The discussion was mediated by Jane Garvey and was contributed to by a midwife who had recently had a child and was a first-time mother too. Interestingly, it was the midwife who was the most negative out of the two about the experiences of early parenthood referring to it as 'awful' and believing that people only want to congratulate you and the elation of pregnancy rather than saying, 'Actually, it's flaming hard". Words like "inadequate" "and "lack of confidence" were thrown out during the debate as WH had done a poll which I always find reassuring as there is a sense of camaraderie with other parents. They also discussed the very British-way of saying "Everything is ok" when really you should ask for help after family and close friends have left, and your partner goes back to work,  after the first couple of weeks.

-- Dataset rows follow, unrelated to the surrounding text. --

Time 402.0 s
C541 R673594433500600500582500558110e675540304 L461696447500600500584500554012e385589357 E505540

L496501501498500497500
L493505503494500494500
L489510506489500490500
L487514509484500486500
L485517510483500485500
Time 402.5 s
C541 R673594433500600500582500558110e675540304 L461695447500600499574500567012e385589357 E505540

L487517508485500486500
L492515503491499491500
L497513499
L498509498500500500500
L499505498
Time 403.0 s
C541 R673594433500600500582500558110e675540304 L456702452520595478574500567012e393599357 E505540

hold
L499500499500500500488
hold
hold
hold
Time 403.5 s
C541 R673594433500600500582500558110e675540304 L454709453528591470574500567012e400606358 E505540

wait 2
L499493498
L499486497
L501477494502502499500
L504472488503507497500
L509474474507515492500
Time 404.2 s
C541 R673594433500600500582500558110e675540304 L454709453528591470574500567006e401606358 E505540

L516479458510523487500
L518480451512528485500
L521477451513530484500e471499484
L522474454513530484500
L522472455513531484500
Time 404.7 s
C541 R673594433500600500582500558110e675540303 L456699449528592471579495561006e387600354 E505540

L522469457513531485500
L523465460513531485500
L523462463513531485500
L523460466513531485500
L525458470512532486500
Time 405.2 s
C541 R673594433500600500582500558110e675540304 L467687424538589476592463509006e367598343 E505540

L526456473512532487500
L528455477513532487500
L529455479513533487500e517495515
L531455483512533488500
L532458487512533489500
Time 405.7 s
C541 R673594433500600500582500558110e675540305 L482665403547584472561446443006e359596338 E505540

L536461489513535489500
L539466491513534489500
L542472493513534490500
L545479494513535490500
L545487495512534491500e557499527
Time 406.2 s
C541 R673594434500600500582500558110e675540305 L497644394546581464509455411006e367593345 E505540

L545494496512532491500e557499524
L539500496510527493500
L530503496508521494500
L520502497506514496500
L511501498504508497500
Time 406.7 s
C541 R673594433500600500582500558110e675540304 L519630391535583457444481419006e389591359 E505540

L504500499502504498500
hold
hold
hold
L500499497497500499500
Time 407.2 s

It was the first-time mother who was reassuring and life-affirming and got the first-time mother midwife to acquiesce to the fact that it isn't "awful", it's just difficult and more ante-natal advice and post-natal support is needed for all parents.

The first-time mum also expressed how this difficult time is parallel with being the best time and that what seems like a life-time of feeding and changing nappies, whilst mustering enough energy to get out of your pyjamas by 4pm, soon passes.

It goes so fast. The next thing you know they are jumping all over you whilst you are trying to get better screaming, "I like Jesse from Toy Story 2 - Yee Hah!".